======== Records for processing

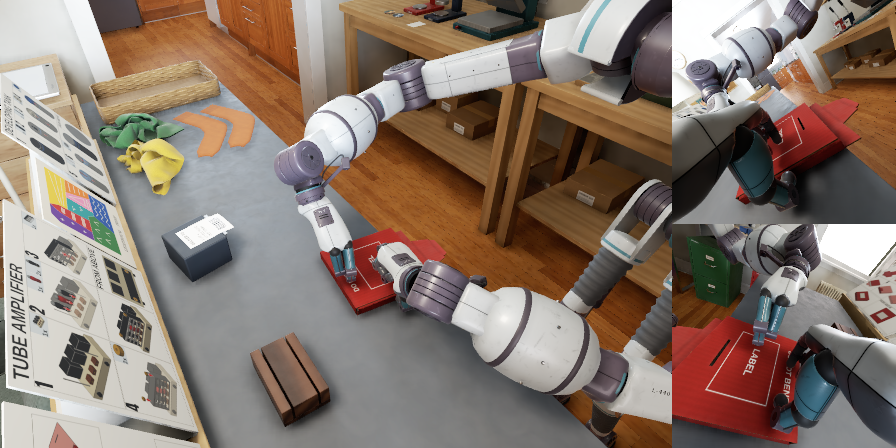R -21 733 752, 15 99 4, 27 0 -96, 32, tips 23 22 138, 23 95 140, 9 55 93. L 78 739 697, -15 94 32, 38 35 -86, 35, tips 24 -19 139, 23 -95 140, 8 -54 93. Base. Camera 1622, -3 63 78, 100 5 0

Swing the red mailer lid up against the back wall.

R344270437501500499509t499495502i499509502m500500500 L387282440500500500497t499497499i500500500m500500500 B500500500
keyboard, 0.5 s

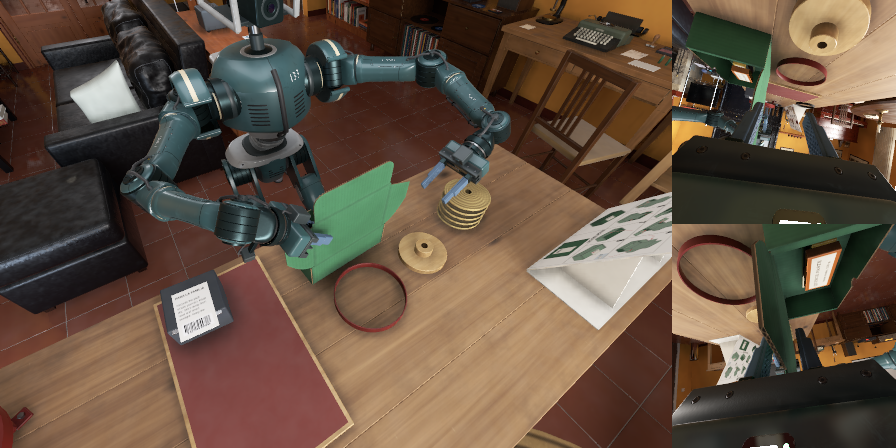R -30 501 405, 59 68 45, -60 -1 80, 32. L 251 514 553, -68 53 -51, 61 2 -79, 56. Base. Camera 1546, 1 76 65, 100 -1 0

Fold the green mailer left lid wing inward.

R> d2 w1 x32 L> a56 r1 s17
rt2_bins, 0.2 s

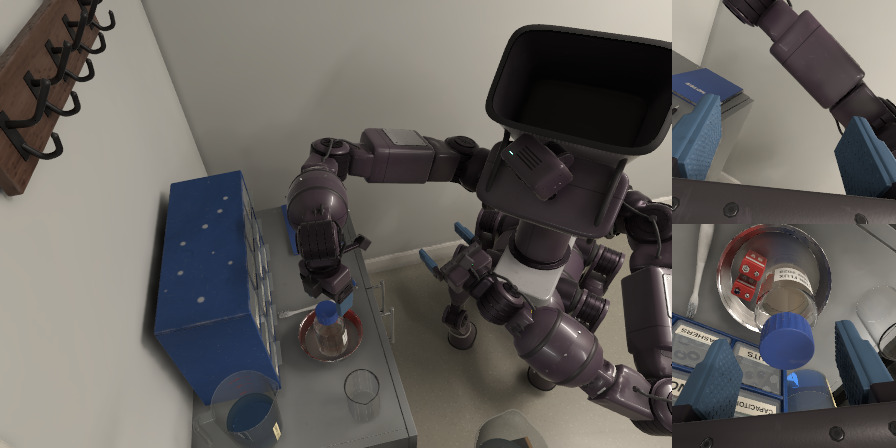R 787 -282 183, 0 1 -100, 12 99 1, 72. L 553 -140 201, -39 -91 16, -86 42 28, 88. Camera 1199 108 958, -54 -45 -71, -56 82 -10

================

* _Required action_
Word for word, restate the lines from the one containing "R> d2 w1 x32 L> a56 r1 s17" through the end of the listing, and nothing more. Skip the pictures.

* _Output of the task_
R> d2 w1 x32 L> a56 r1 s17
rt2_bins, 0.2 s

R 787 -282 183, 0 1 -100, 12 99 1, 72. L 553 -140 201, -39 -91 16, -86 42 28, 88. Camera 1199 108 958, -54 -45 -71, -56 82 -10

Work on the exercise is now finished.